Question

ActiveEnhancers and Gene expression

0

Entering edit mode

6.4 years ago

carlosalfonsogonzalez6 ▴ 10

Hello

I am trying to understand the impact of an specific active enhancer region to nearby genes, what im trying to have it to obtain is which nearby genes to the enhancer region are down regulated or upregulated in control vs experimental condition. Do you have some advice or a library on which i could integrate both RNA-seq and Chip-Seq data and identify a posible association between TF binding and expression of nearby genes.

Thanks!

ChIP-Seq RNA-Seq • 1.9k views

ADD COMMENT • link updated 6.4 years ago by jared.andrews07 ★ 16k • written 6.4 years ago by carlosalfonsogonzalez6 ▴ 10

1

Entering edit mode

Here are some steps to follow

Assign each enhancer to a gene (This can be done by two ways, one is distance based, take nearest 2 genes up & downstream or assign all genes to an enhancer if found in a TAD region, check this paper (methods section))
Perform a correlation test between normalized signal of your chip-seq and normalized gene expression.
Be little flexible with correlation cut-offs.

Recently, I was doing this kind of analysis, let me know if you need more details.

ADD REPLY • link 6.4 years ago by venu 7.1k

0

Entering edit mode

I would be very carefull with this. When analysing different types of chromatin interaction data just talking the nearest gene is only slightly better than randomly selecting genes (AUROC values in the 0.5-0.6 range) - see fx fig 3b-e in this recent article.
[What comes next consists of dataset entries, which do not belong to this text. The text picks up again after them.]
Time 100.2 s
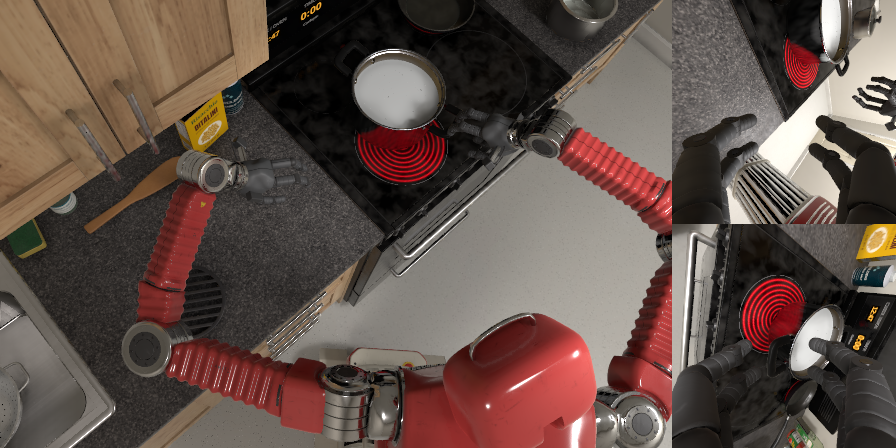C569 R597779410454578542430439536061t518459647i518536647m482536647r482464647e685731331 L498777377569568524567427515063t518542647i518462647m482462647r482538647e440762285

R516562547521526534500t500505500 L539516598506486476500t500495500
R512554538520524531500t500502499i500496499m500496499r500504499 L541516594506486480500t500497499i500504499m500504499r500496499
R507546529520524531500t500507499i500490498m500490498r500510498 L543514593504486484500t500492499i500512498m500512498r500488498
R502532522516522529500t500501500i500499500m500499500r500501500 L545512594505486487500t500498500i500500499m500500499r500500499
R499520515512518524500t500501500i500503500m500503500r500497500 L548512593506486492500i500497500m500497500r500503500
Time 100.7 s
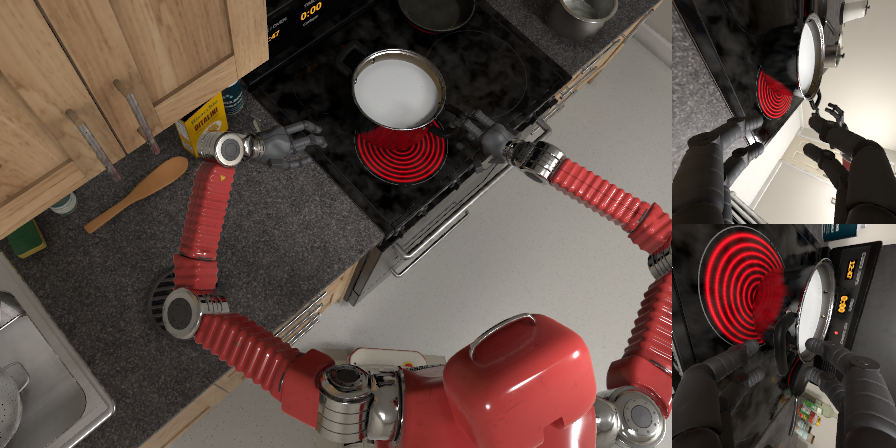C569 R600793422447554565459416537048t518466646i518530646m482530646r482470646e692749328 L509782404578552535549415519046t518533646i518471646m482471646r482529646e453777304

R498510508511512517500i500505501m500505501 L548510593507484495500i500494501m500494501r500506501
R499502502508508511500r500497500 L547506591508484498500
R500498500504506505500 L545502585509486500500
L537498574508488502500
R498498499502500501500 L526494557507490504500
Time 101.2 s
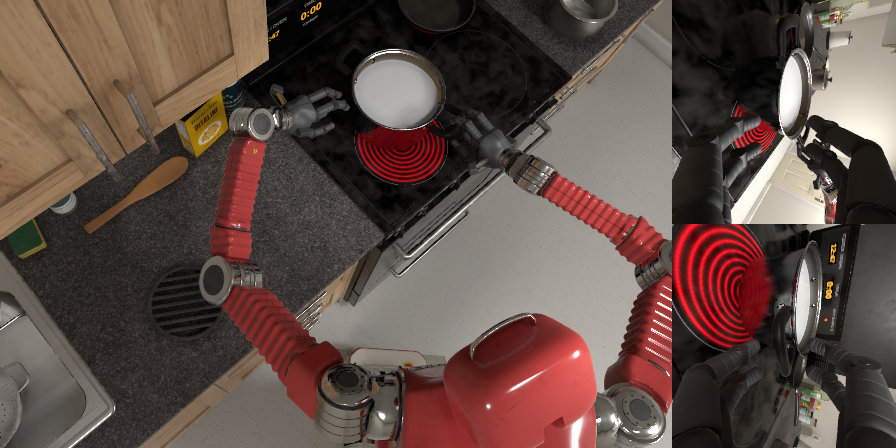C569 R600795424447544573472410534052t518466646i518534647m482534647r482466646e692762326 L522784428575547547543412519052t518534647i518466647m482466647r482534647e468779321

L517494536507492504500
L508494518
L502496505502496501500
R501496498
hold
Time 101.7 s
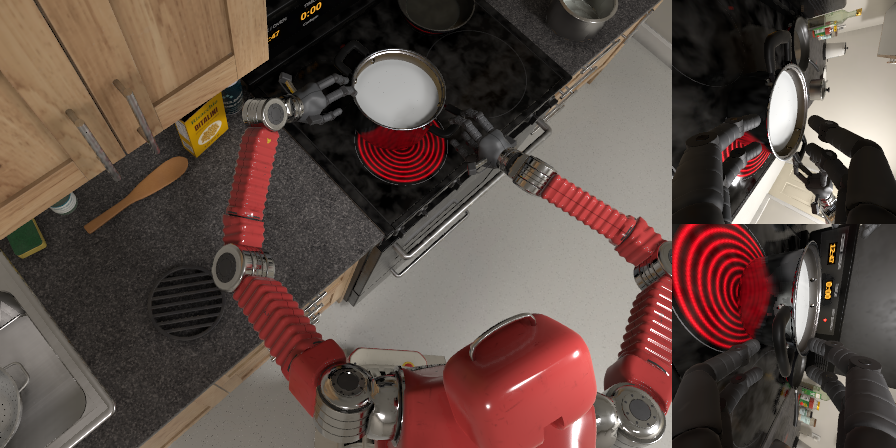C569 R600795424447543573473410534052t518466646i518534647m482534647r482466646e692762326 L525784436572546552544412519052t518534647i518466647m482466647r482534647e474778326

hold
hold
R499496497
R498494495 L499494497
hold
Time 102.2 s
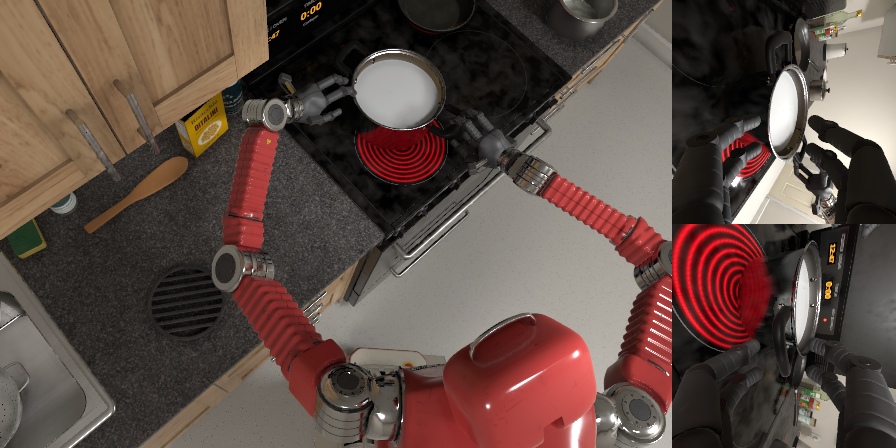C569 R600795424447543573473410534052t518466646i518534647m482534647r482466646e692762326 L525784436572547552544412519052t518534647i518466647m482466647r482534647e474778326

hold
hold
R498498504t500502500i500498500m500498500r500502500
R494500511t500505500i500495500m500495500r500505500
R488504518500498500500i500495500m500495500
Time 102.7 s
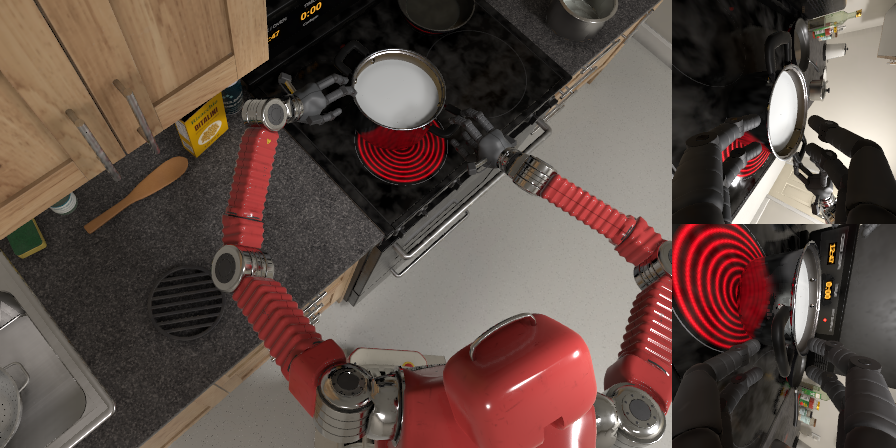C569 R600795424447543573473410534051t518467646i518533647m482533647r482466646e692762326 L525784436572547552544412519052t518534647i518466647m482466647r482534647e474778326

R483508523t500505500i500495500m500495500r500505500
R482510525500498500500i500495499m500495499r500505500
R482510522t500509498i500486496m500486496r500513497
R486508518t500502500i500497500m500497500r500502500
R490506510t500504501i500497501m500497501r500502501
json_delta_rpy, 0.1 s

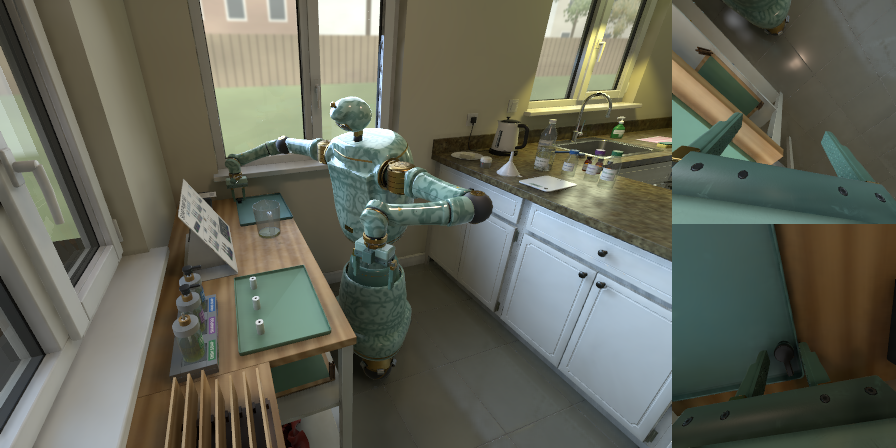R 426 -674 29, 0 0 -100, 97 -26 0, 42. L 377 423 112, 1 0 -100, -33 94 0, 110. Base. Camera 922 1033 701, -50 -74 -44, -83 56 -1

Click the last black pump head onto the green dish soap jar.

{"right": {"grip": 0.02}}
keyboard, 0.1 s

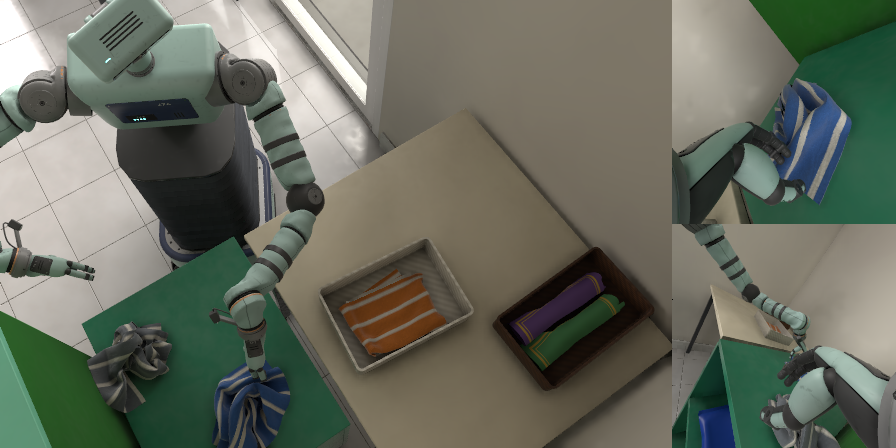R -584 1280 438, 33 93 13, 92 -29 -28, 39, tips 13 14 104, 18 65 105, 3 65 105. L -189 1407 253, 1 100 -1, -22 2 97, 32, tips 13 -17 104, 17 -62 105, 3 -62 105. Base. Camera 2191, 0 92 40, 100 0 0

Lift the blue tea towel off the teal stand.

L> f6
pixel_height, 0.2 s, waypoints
ADD REPLY • link 6.4 years ago by Kristoffer Vitting-Seerup ★ 4.0k

0

Entering edit mode

I have data from same stage and same lab couple in time RNA and Chip experiments, What do you think? Im building a core for machine learning

ADD REPLY • link 6.4 years ago by carlosalfonsogonzalez6 ▴ 10

0

Entering edit mode

Thanks a lot!! Can you recomend some package or library to work on that, preferably on R?

ADD REPLY • link 6.4 years ago by carlosalfonsogonzalez6 ▴ 10

0

Entering edit mode

To help you out I need to know which cell type and organisme are you working with?
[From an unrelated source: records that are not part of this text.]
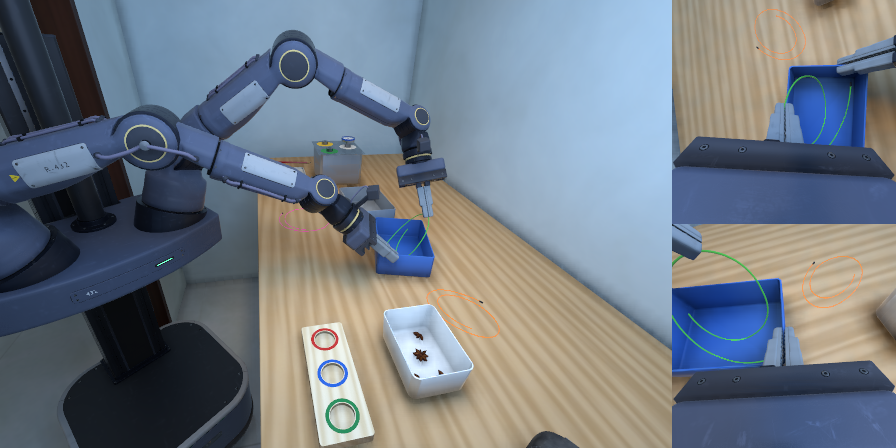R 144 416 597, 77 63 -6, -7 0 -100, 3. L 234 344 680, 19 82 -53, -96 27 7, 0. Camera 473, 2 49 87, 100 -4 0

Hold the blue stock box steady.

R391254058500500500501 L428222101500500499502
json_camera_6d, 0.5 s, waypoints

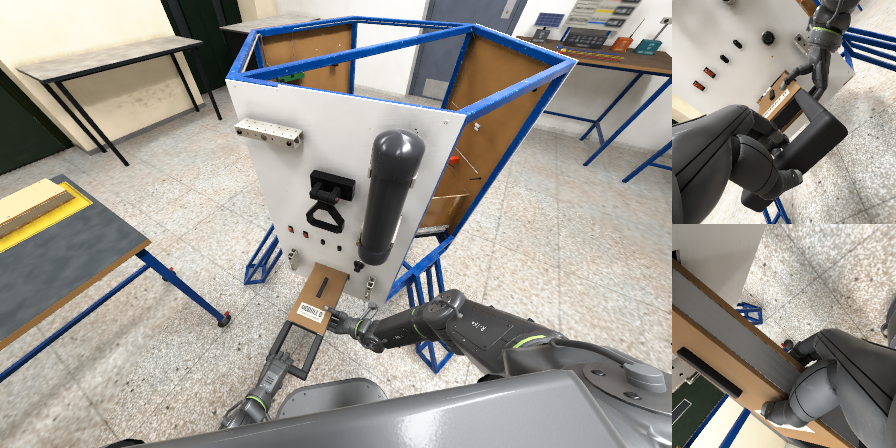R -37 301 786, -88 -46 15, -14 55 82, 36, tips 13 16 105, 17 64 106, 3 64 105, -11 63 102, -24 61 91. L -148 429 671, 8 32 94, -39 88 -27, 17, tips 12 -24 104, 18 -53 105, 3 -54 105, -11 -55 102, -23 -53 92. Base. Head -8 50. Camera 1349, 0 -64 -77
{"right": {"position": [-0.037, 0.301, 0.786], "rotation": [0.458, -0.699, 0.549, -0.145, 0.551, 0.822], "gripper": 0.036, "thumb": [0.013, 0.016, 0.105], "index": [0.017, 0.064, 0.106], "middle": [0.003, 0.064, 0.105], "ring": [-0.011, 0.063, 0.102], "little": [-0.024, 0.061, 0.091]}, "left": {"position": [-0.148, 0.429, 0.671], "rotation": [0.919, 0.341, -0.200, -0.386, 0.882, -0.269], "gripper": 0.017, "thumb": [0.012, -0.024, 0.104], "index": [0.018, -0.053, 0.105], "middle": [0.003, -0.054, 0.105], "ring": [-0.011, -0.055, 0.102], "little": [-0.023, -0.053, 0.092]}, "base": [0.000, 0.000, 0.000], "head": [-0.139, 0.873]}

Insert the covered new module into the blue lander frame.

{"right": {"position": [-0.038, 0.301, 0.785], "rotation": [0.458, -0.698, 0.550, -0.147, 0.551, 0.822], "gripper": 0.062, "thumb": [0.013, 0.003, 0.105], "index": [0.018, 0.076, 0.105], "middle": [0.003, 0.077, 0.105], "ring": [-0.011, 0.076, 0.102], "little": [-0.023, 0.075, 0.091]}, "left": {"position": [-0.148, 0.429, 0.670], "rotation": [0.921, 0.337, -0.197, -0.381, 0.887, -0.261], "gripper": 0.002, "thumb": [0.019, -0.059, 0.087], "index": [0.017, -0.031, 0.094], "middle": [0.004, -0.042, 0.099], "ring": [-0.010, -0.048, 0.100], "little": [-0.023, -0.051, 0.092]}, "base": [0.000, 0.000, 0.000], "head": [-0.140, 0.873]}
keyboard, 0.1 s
ADD REPLY • link 6.4 years ago by Kristoffer Vitting-Seerup ★ 4.0k

0

Entering edit mode

Im working with Drosophila in blastoderm stage of four TF and RNA seq from same sample same organism.
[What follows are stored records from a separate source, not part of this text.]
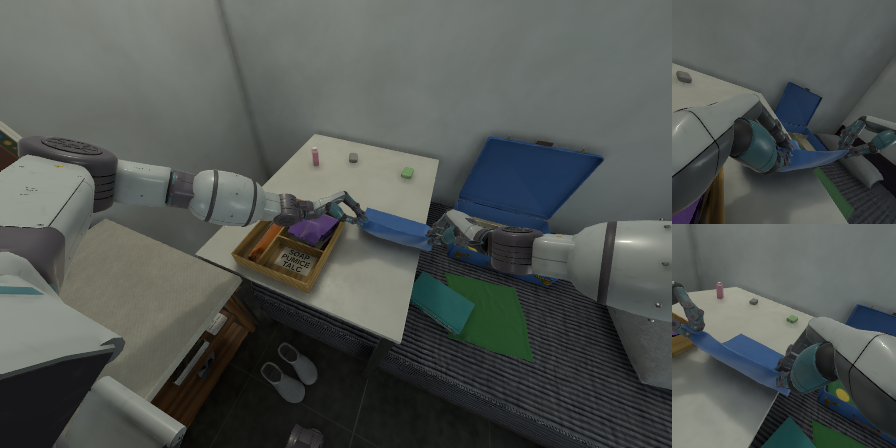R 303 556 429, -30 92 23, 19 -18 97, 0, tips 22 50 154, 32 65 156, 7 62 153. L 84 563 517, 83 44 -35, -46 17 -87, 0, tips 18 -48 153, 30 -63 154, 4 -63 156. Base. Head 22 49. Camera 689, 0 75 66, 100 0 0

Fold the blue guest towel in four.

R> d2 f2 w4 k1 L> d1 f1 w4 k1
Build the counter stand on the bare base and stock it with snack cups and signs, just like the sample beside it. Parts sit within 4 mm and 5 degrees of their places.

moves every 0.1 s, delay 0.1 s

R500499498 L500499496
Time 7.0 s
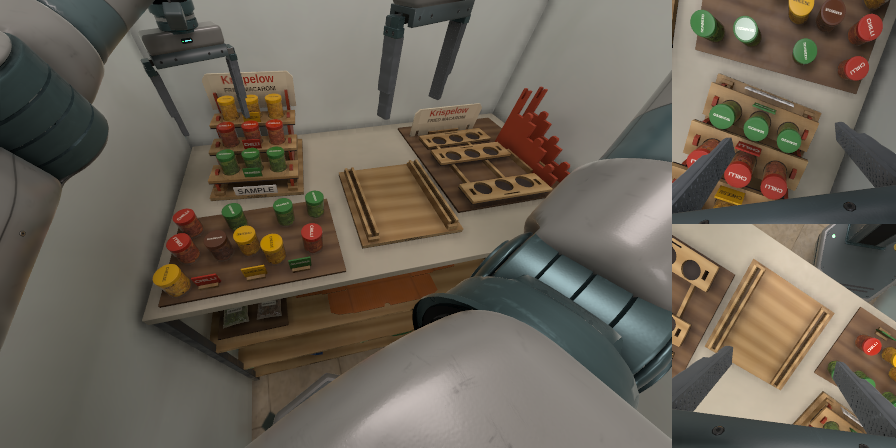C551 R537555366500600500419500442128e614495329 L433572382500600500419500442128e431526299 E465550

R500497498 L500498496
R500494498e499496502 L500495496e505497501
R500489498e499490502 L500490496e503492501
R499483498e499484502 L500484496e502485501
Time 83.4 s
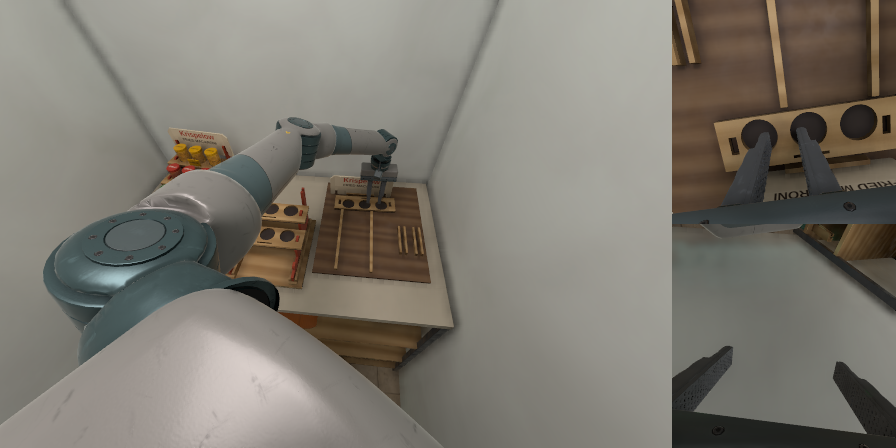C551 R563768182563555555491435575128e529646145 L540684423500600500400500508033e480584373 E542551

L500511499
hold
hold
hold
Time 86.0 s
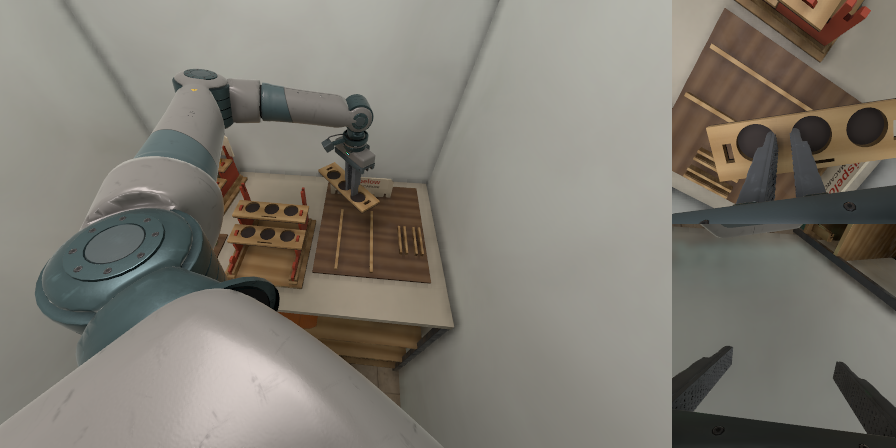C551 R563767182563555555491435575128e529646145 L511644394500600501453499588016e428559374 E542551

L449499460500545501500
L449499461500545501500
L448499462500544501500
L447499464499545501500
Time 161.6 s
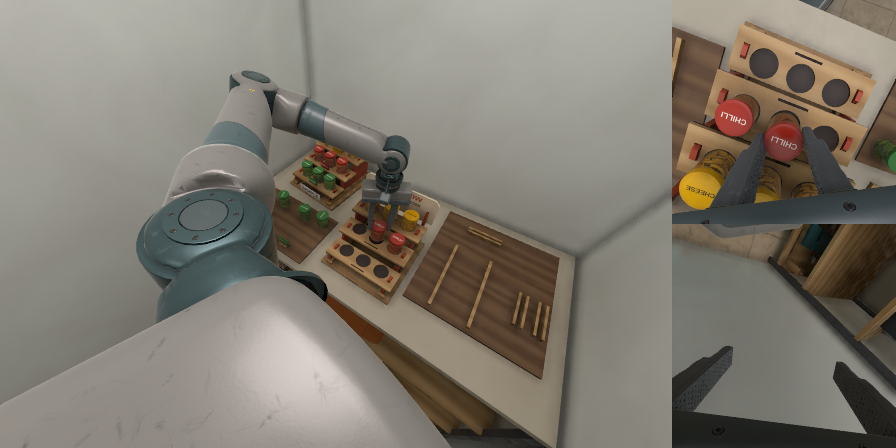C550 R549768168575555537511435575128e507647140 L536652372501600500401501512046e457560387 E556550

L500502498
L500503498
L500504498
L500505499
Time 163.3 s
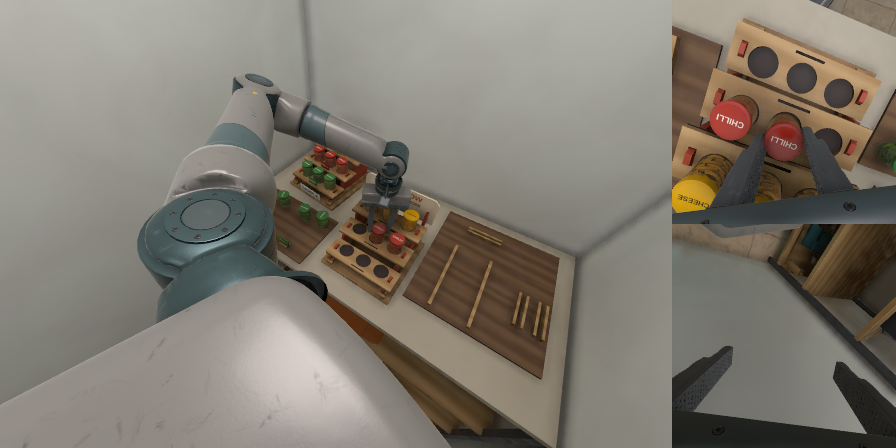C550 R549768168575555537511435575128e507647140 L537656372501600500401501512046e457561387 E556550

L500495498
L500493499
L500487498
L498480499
ADD REPLY • link 6.4 years ago by carlosalfonsogonzalez6 ▴ 10

score 3 · Answer 1 · 2017-11-17

There are many different methods/packages for doing things like this out there. A little searching will yield many a blog post, Biostars questions, and publications. My usual workflow for this usually goes something like this:

1.) Identify differentially bound beaks.

Assuming you've already called your peaks (with MACS, HOMER, spp, etc), this can be done with software like DiffBind (if you have replicates/many samples) or MAnorm (single samples). They'll derive a consensus peakset and compare it across your control vs treatment conditions. They're also pretty easy to setup and use. This will yield a set of differentially bound peaks.

2.) Identify differentially expressed genes.

It seems most people have tried to move away from alignment-dependent RNA quantification tools (cufflinks2, etc) lately towards inference-based estimation methods (salmon, kallisto) followed by a typical differential gene expression package like DESeq2, edgeR, or limma. These have the advantage of also being much quicker. This will yield a list of differentially expressed genes, which you can then filter/rank by magnitude/p-value.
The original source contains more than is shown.